Figure 6. Heatmap of hierarchical clustering based on the genes differentially expressed in the ectocervical epithelium of DMPA users, significant at parametric P value < 0.001 and [FC] > 2.

Boxes on top of the heatmap show groups (G1, G2, G3) designated for analysis of gene expression variability in the DMPA users.

Figure 7. Volcano plots of gene expression changes in 3 groups of the DMPA users.

Colored circles represent genes significant at false discovery rate set at 0.05. Red circles, upregulated genes; blue circles, downregulated genes.

Figure 8. Activation status of functions related to immune cell migrations in 3 groups of the DMPA users (IPA analysis).

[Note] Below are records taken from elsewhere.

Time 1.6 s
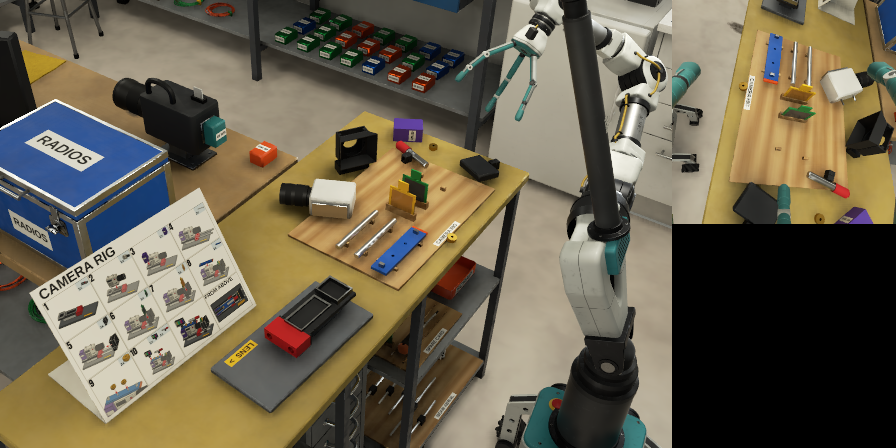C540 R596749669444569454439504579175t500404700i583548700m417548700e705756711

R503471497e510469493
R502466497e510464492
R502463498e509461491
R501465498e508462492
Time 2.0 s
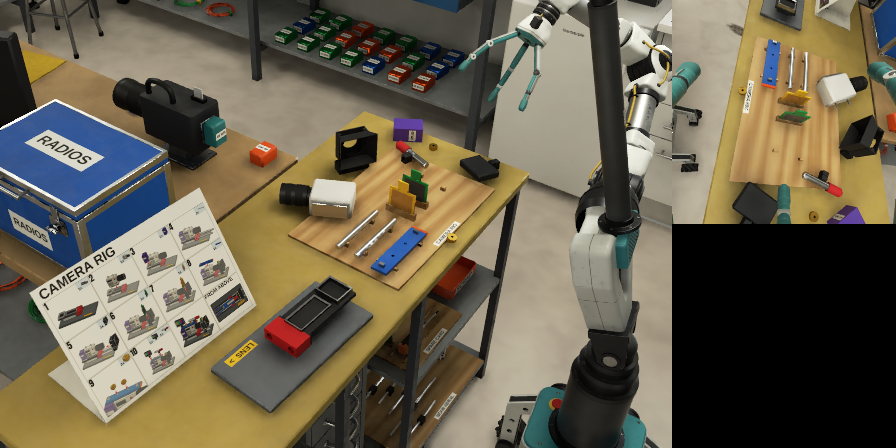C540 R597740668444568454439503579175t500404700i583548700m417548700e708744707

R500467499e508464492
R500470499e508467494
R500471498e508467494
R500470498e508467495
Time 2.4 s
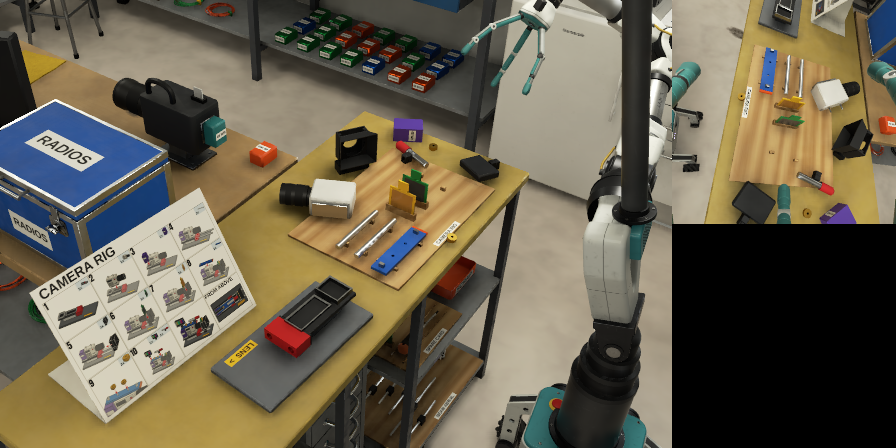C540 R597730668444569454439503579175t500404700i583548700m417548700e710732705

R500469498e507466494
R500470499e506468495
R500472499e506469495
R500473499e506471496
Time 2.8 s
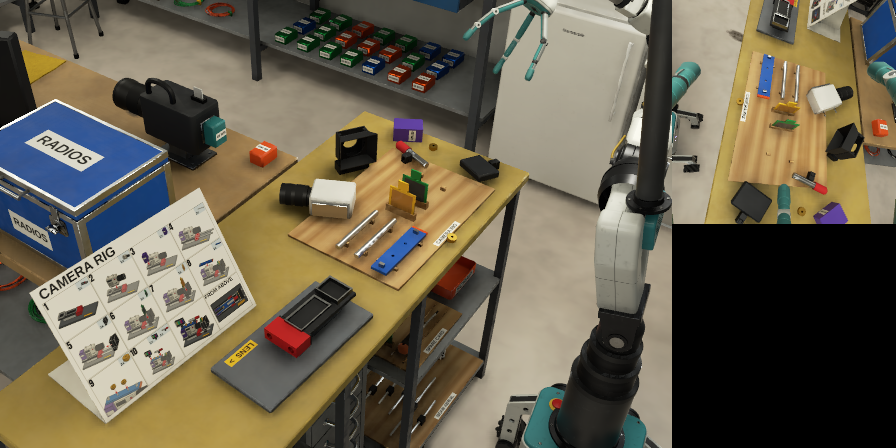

(A) Networks showing relationships of DEGs with functions. (B) Heatmaps of the activation status of the biological functions in the groups.

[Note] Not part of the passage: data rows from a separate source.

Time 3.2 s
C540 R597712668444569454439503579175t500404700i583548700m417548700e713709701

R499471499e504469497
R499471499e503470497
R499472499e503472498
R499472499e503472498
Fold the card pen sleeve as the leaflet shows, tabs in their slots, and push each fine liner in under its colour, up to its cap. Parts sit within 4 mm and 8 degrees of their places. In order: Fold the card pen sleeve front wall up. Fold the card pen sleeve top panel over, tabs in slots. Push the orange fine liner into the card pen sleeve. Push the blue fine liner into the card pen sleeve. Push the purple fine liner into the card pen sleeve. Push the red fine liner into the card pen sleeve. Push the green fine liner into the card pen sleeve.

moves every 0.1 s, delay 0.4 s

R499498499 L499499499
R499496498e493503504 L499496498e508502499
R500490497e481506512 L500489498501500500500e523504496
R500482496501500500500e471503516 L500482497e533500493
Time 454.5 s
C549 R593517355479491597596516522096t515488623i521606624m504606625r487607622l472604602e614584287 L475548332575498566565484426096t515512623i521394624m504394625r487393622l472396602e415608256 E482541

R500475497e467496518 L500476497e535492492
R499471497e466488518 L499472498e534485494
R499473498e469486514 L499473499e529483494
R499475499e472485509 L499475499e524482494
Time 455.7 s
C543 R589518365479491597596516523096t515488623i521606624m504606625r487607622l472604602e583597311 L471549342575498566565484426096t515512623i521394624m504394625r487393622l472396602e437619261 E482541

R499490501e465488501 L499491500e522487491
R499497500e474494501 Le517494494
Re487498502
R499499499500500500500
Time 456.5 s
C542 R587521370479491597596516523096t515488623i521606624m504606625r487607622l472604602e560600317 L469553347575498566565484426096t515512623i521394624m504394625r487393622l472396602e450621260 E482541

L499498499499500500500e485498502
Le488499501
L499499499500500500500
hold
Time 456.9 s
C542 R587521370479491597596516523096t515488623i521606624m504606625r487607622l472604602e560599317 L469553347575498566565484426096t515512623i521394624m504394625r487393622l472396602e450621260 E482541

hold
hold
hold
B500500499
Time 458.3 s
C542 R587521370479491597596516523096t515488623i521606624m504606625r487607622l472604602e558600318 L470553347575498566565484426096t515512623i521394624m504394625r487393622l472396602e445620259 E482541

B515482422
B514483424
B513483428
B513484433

Figure 9. Intact cervicovaginal epithelium.

Healthy cervicovaginal epithelium presents an effective barrier against HIV-1 transmission. The epithelium consists of several layers of continuously differentiating keratinocytes interconnected by cell junctional structures. The outermost epithelial layer, the stratum corneum (SC), is the first physical barrier for most microorganisms. Proteins such as RPTN, FLG, LCE3D, LOR, TGM3, and ALOX12B are essential in maintaining the SC. Corneocytes form the SC and are joined by corneodesmosomes, cell junctional structures whose intercellular part consists of DSG, DSC, and CDSN, proteins that are degraded by KLK peptidases in the uppermost part of the SC to promote cell separation and shedding. The multiple keratinocyte layers beneath the SC present the next level of physical protection due to strong cytoskeleton supported by KRTs and cell junctional structures, largely desmosomes, the transmembrane part of which is formed by DSGs and DSCs. Activities of KLK peptidases beneath the SC are suppressed by serine protease inhibitors including SPINKs and SERPINs. In addition to physical barriers, Lactobacillus spp., which are most often the dominant types of bacteria in healthy vaginal lumen, produce lactic acid — a factor that is involved in direct anti–HIV-1 activity. Vaginal colonization and lactic acid production by lactobacilli depend on available glycogen synthesized by keratinocyte GYS2. The expression pattern of epithelial barrier–related proteins, encoded by genes differentially expressed in DMPA users, is shown on the right. Only potential HIV-1 target immune cells are shown for simplicity.

Figure 10. Model of cervicovaginal mucosal changes in DMPA users plausibly linked to an enhanced HIV-1 susceptibility.

Use of DMPA results in altered expression of many genes involved in barrier functions of cervicovaginal mucosa. (A) Decrease in markers of differentiating keratinocytes (such as KRT10, KRT1, KRT6B) indicates a compromised epithelial differentiation. Downregulation of the molecules involved in the SC organization (FLG, RPTN, LCE3D, ALOX12B, TGM3, LOR, and CDSN) and cell junctional proteins in all layers (DSG1 and DSC2) leads to breaches in the epithelial barrier, which is exacerbated by an untimely activation of KLK peptidases due to a decreased production of peptidase inhibitors (specifically SPINK6 and SERPINB7). Decrease in GYS2 expression implicates a drop in the glycogen level and, therefore, lower abundance of Lactobacillus spp. (B) In more expanded responses, molecular changes in the cervicovaginal epithelium are intensified: alterations in the barrier-supporting genes dramatically increase in magnitude, which results in more spacious epithelial breaches and production and release of proinflammatory chemokines that attract more HIV target cells (such as CD4+ T cells, dendritic cells, macrophages) and damage-related neutrophils. In A and, on a larger scale, in B, the cervicovaginal epithelium of the DMPA users is characterized by loss of epithelial integrity, which allows HIV virions to penetrate and/or transverse the epithelium and reach HIV-1 target cells for productive infection or be transferred to the draining lymph node or circulating blood. See the legend to Figure 9 for more details.